I just re-listened to a Mars Hill Audio interview with Robert Frank about his 1999 book Luxury Fever: Money and Happiness in an Era Excess. It has been republished in 2010 by Princeton Univ. Press, because it is probably more relevant than ever.

Frank argues that we buy possessions that don't make us happy, because the incentives are wrong. Our consumer culture sends us the message that to be successful we must look the part. This means conspicuous consumption like the Lexus, the sprawling estate, and the flashy wardrobe with all the accessories. Inconspicuous consumption like vacation, family time, and relaxation, which we know are more fulfilling, are not incentivized by our consumer economy.

Thus Frank proposes a economic model that sounds more like what my grandparents knew. I've always wondered why during WWII the war effort at home was always about sacrifice and doing without. Today we're told that if we want to help, we need to get out and spend. We chart consumer confidence as a mark of a healthy economy. It's spending not savings, stupid!

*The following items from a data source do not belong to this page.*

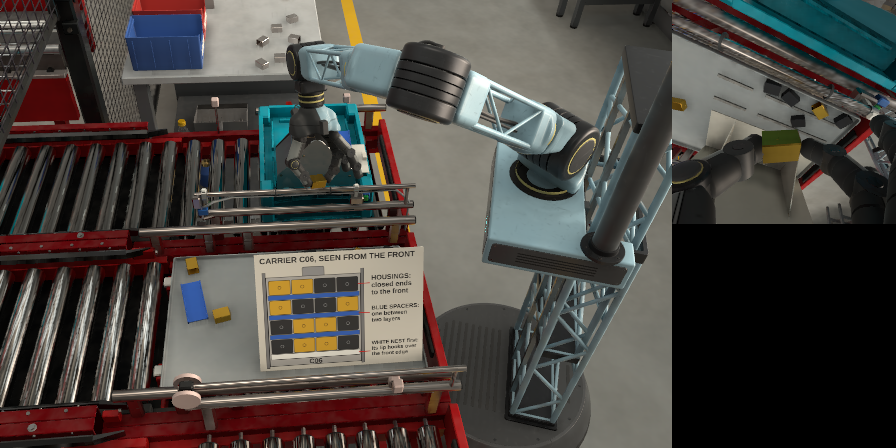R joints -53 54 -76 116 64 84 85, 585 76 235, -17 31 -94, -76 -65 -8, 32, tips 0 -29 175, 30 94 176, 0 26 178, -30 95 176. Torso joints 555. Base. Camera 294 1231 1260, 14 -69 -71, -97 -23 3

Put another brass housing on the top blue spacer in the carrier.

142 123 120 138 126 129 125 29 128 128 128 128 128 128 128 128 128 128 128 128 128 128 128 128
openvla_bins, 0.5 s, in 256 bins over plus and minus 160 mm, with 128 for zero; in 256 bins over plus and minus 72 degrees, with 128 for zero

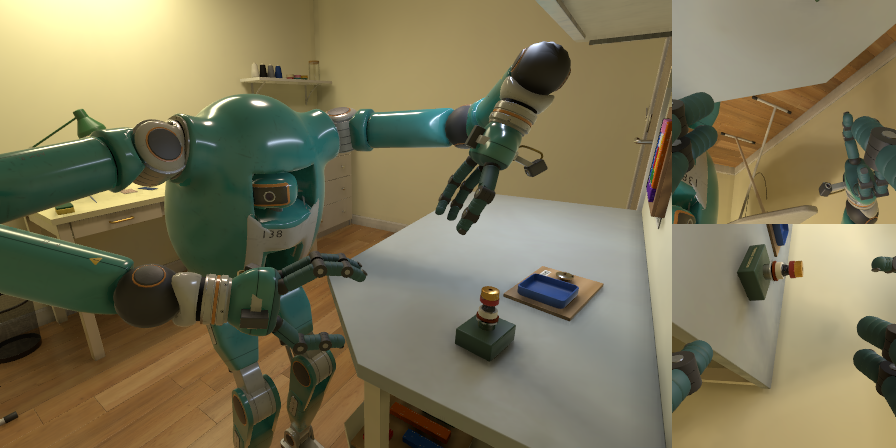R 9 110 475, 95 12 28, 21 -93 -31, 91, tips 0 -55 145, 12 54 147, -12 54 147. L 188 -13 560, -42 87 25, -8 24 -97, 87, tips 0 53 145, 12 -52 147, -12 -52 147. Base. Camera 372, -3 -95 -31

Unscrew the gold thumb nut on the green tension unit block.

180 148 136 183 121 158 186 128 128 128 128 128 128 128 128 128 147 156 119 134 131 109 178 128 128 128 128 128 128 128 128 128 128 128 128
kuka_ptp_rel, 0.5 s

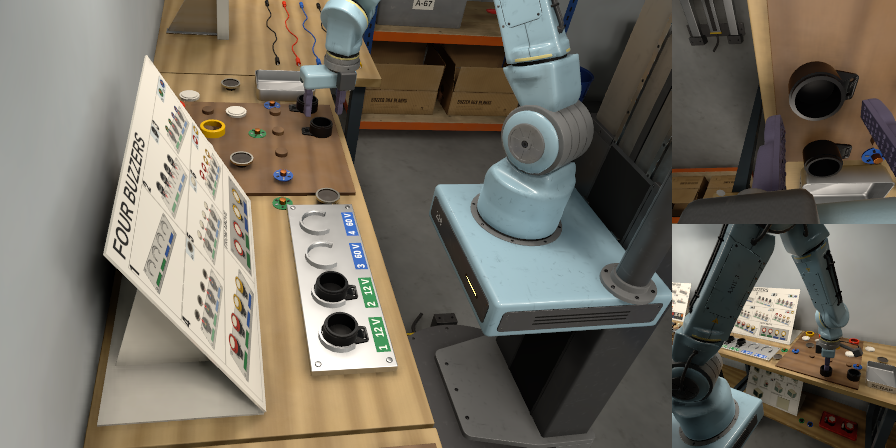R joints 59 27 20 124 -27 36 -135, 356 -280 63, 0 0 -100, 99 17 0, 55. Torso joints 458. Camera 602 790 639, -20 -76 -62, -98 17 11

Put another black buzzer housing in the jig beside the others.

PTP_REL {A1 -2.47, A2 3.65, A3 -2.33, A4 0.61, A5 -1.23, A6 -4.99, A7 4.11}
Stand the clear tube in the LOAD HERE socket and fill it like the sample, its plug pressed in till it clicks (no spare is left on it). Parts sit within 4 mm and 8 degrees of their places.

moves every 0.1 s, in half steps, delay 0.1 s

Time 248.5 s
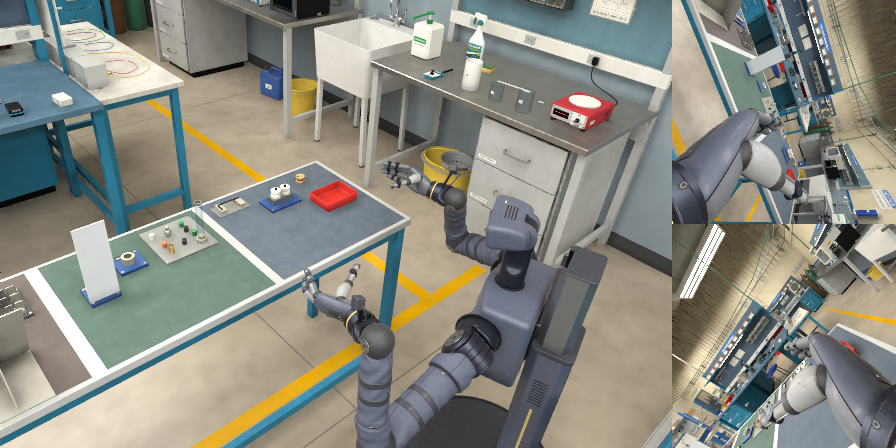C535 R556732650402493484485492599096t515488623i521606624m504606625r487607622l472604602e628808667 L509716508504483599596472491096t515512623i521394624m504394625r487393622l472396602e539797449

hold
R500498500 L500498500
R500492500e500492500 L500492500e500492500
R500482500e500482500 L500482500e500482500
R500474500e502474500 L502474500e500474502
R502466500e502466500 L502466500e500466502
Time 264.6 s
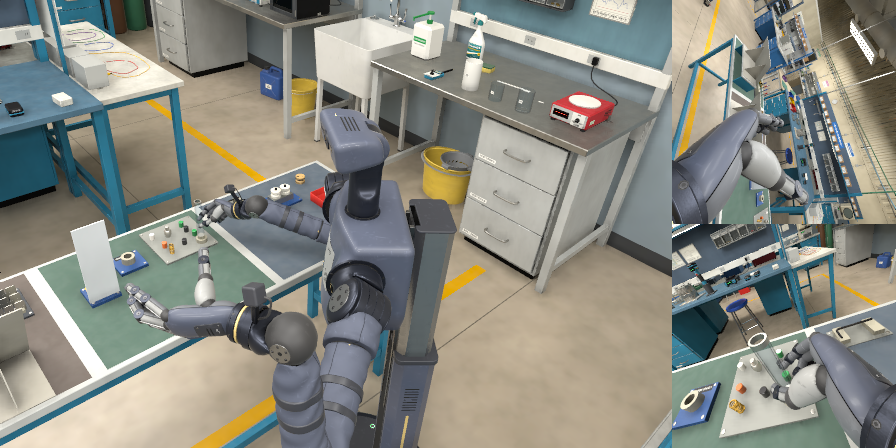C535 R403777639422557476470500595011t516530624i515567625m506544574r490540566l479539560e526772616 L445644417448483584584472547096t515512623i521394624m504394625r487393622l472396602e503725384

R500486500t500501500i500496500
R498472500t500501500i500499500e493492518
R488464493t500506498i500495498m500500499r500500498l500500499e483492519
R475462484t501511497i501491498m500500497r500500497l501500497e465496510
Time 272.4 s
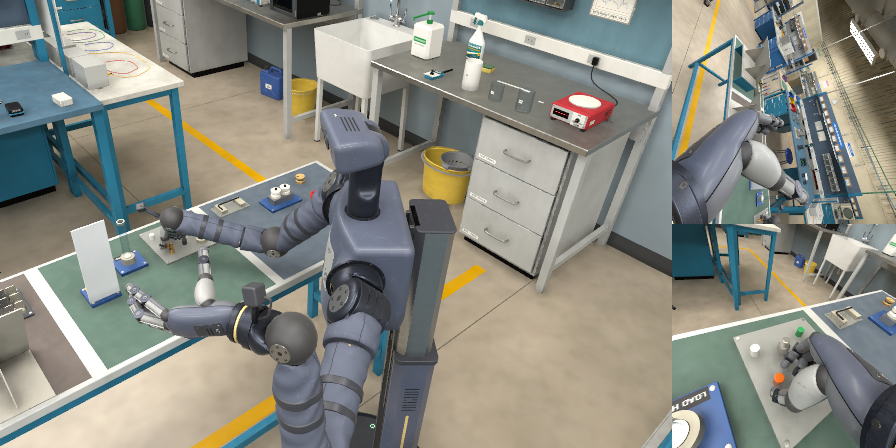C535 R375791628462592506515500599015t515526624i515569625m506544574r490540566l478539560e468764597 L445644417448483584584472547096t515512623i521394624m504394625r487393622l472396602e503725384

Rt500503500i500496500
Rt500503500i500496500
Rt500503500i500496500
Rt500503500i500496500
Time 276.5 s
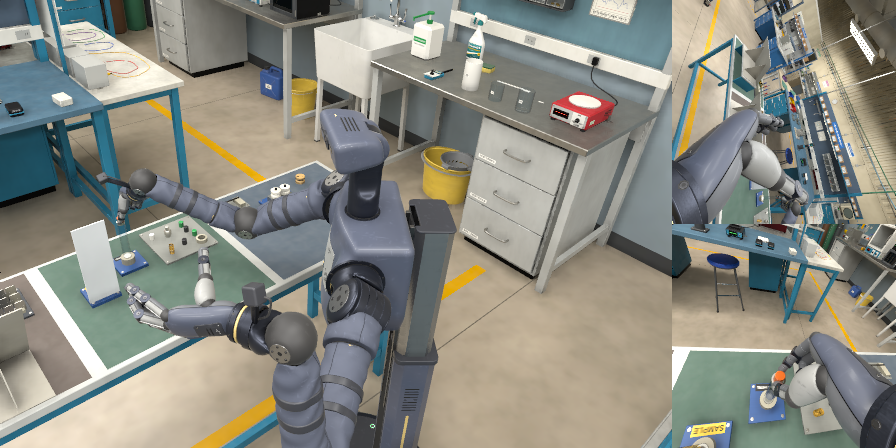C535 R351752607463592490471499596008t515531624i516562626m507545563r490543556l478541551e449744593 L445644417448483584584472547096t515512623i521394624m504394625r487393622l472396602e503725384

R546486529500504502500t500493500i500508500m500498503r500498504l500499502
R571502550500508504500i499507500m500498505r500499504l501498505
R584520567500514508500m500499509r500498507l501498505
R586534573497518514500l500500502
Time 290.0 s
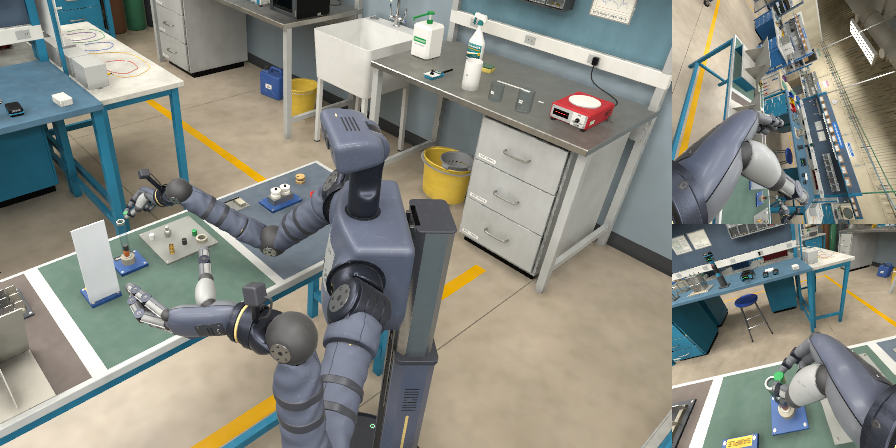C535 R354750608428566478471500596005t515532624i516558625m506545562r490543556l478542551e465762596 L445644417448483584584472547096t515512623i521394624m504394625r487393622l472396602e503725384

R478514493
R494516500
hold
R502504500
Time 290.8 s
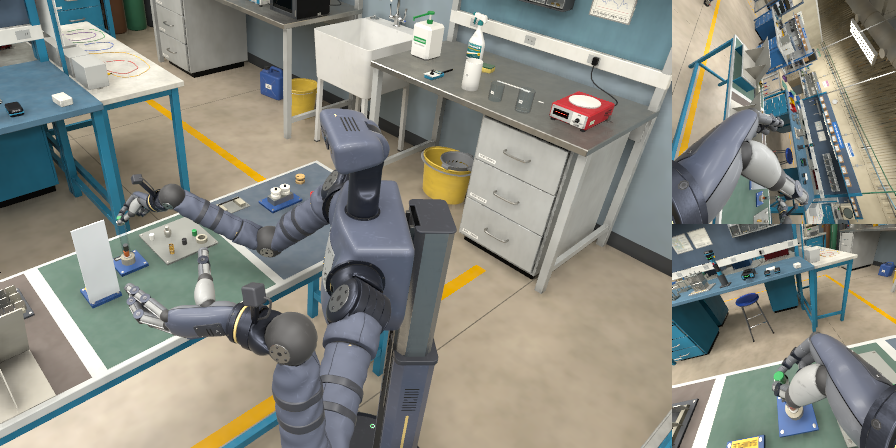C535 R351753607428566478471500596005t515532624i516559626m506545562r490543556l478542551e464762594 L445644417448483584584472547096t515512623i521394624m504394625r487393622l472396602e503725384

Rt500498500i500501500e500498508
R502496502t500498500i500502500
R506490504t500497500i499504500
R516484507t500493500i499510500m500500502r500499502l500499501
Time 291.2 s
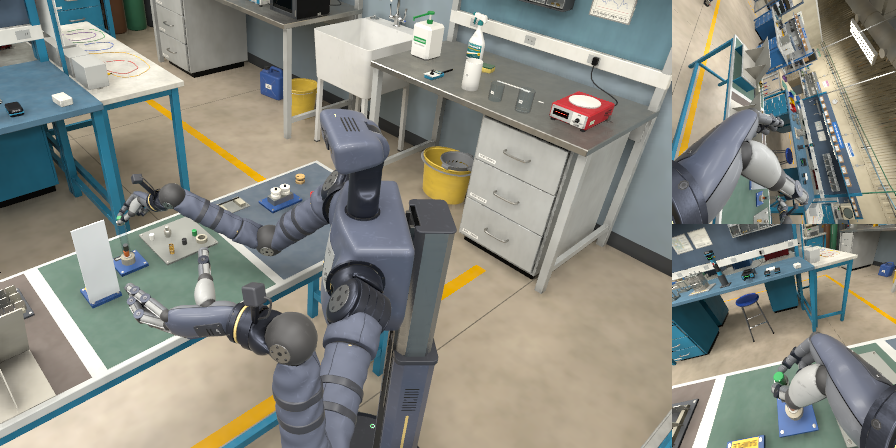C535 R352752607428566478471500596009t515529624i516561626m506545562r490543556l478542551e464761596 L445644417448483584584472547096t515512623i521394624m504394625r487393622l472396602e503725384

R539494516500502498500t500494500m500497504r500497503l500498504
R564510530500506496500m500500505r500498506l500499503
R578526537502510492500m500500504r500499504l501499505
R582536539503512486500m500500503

Frank says not so fast. If we know what's good for us we need to change the game. Why not incentivize savings. Do away with income tax and set up a progressive consumption tax. Say a family pulls in $1,000,000, and they save $300,000. This means that they spent $700,000 on consumables, and this is their taxable income. The tax is graduated so that low and middle income families aren't made any poorer, and also have an incentive to save. This sounds like a distributism of savings.

Despite the poor economy, we've seen another decade of little to no savings among the majority of Americans. When you think about it, we must be out of our minds.

Many reviewers complain that Frank's vision doesn't take cultural realities into account. Just because we know that intangibles are better for us doesn't mean that we can quite worshipping the invisible hand of Adam Smith. Smith told us that the sum of individuals seeking their own interest adds up to the common good for all. This is the invisible hand of the self-regulating market, but it has infected us with luxury fever. Didn't Jesus say, "Do not store up treasures on earth where moth and rust destroy and thieves break in and steal, but store up treasures in heaven where moth and rust do not destroy and thieves do not break in and steal. For where your treasure is there your heart will be also." More intangibles please!

A former student of mine described our consumer economy as a once flowing river that has all but dried up. In order to keep it flowing the government has gone into debt buying two parts hydrogen for every one part oxygen and flooding the basin of consumerism. This is an artificial stimulant that gets us spending again. But it leaves us with the hangover of buyer's regret, and a government that's going to take us down the drain with it.  I pray that this doesn't have to happen in order for us learn wisdom and change our incentives. "Righteousness exalts a nation, but sin is a reproach to any people" (Proverbs 14:34).